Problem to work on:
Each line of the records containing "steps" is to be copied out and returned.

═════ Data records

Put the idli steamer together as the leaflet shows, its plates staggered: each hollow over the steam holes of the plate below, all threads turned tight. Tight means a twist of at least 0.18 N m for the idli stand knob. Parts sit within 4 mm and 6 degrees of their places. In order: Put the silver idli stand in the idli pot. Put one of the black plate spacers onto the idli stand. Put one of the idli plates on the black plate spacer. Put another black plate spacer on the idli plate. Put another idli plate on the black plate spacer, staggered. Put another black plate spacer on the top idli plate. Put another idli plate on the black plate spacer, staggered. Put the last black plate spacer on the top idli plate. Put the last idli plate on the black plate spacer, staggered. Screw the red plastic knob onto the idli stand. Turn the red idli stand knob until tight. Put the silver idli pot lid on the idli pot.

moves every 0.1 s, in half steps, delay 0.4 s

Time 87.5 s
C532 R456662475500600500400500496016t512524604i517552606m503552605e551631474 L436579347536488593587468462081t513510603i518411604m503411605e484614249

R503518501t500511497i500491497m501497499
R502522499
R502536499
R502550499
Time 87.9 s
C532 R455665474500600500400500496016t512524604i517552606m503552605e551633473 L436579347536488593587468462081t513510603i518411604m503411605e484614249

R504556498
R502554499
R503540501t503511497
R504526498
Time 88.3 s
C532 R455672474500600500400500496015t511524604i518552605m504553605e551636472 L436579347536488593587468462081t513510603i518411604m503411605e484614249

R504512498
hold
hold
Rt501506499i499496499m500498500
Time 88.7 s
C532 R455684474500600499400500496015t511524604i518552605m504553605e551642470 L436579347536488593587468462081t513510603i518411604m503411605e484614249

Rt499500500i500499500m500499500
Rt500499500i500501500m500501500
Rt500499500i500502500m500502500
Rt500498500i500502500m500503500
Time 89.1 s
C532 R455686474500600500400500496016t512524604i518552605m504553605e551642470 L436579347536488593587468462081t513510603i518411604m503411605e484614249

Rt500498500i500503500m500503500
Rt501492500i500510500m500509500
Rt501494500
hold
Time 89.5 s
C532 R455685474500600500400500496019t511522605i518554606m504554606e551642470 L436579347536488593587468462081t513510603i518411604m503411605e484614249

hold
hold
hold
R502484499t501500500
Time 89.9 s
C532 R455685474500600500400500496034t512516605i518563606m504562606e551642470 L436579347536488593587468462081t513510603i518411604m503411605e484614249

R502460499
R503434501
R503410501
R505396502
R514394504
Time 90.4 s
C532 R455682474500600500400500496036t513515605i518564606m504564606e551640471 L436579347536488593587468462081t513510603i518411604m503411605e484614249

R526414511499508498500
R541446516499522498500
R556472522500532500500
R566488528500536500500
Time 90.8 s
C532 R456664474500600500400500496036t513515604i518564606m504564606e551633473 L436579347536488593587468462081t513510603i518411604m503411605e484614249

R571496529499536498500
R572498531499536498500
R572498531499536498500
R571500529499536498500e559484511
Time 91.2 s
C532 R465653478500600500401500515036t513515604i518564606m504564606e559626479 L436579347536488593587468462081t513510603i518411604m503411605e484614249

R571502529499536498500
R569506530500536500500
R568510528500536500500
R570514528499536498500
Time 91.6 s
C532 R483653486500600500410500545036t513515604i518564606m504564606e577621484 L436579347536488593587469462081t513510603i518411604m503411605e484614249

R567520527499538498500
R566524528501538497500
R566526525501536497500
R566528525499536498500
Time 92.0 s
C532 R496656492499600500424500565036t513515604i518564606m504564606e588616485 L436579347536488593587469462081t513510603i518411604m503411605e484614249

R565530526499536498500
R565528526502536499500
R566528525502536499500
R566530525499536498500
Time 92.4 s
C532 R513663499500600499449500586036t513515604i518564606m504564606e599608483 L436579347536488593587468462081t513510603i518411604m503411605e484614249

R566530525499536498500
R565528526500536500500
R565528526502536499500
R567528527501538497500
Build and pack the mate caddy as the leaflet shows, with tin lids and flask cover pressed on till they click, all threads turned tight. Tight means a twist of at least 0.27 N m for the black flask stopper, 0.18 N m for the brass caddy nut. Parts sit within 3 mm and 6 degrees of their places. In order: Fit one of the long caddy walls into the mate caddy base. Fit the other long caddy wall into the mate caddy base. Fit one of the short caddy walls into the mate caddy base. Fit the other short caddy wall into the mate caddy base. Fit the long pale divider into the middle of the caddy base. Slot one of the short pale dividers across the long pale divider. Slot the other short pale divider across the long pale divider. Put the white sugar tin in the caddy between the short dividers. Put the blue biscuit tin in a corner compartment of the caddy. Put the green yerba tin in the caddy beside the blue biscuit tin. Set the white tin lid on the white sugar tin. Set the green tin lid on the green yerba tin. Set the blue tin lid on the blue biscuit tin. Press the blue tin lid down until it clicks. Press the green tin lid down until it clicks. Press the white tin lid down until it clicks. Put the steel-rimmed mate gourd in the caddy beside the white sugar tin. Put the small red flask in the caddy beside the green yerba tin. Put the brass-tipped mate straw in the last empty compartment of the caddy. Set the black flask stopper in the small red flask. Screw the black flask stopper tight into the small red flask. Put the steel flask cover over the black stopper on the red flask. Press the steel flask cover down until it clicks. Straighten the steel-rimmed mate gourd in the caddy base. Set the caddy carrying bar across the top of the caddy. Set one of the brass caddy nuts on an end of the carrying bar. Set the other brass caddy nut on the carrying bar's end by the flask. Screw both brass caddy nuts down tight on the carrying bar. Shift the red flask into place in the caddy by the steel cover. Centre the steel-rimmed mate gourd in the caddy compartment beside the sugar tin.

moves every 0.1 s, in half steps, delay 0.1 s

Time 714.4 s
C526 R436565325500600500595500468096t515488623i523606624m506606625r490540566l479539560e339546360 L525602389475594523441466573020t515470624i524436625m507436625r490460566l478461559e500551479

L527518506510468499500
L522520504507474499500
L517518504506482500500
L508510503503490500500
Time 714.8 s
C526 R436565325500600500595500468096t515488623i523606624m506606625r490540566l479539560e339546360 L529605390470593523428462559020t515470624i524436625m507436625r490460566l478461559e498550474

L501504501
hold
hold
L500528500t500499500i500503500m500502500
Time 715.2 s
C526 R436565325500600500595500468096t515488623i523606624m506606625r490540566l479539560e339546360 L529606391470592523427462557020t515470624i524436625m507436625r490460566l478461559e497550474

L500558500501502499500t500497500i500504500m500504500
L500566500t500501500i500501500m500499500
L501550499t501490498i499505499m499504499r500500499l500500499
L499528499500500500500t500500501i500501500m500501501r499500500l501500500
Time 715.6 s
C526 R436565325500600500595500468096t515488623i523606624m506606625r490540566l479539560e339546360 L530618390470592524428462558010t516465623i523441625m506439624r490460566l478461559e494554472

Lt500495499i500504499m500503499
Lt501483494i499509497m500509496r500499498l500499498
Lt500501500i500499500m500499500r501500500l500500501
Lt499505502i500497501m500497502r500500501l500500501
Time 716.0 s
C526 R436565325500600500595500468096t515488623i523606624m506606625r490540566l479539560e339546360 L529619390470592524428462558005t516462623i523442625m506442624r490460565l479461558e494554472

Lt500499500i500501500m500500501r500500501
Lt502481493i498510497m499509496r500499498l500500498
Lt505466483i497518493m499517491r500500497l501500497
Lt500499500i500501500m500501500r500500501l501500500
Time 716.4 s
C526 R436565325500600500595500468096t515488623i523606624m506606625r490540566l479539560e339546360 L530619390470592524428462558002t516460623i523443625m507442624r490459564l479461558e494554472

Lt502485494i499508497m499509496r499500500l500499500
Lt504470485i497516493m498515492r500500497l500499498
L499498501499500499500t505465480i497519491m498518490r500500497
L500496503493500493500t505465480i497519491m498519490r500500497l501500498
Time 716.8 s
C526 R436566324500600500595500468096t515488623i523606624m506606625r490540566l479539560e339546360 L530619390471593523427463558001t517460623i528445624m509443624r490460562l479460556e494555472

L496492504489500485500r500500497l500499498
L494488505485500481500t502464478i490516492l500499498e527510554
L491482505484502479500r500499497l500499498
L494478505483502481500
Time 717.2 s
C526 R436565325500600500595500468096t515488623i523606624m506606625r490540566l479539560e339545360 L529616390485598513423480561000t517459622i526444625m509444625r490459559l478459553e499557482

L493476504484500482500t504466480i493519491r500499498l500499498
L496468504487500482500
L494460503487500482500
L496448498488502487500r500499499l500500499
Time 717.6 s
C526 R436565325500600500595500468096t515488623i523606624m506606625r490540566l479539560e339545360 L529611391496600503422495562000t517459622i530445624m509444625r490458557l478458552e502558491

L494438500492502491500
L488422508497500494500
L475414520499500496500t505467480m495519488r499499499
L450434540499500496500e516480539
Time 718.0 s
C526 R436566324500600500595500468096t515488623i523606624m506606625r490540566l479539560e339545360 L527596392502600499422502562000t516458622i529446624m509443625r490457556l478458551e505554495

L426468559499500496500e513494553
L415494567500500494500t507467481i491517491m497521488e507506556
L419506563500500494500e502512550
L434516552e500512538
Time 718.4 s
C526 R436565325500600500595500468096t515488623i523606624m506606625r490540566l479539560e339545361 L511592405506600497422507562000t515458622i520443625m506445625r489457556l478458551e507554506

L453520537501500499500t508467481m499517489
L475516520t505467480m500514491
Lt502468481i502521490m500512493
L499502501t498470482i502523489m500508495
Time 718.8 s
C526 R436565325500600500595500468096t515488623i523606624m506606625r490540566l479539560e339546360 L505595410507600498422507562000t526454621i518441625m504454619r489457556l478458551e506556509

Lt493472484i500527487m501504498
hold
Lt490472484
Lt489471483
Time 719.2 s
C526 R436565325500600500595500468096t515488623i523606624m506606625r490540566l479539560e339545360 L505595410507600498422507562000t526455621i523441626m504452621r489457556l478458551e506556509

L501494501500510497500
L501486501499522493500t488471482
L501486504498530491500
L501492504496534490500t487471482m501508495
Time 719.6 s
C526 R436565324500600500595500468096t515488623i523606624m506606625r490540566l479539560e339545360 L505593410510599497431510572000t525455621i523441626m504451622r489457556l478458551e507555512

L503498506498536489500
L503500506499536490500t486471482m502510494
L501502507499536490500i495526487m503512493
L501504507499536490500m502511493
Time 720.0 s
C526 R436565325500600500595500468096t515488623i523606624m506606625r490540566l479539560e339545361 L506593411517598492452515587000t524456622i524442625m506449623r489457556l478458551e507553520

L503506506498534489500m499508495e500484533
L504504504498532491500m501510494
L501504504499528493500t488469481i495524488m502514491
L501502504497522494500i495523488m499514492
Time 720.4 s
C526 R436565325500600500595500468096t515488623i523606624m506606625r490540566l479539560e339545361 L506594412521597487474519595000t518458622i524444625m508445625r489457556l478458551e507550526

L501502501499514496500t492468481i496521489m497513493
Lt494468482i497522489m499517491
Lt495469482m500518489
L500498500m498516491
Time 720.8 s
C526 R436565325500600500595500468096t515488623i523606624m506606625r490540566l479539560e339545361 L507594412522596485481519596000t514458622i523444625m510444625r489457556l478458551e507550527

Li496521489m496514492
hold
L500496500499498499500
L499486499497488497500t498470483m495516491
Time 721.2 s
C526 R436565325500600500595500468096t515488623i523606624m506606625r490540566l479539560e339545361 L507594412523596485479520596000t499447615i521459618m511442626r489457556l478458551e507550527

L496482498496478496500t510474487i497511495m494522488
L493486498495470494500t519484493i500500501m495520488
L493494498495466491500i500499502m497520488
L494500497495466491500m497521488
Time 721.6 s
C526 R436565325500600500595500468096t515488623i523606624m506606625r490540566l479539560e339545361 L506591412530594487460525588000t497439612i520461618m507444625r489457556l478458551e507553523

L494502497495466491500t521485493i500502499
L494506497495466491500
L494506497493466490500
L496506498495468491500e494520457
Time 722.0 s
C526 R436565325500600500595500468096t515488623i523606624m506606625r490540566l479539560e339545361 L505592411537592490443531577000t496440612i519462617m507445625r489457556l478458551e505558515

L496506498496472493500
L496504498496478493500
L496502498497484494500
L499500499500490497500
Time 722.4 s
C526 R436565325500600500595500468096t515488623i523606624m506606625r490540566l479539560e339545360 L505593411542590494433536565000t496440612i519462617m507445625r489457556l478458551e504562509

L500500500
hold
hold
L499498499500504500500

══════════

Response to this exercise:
moves every 0.1 s, in half steps, delay 0.4 s
moves every 0.1 s, in half steps, delay 0.1 s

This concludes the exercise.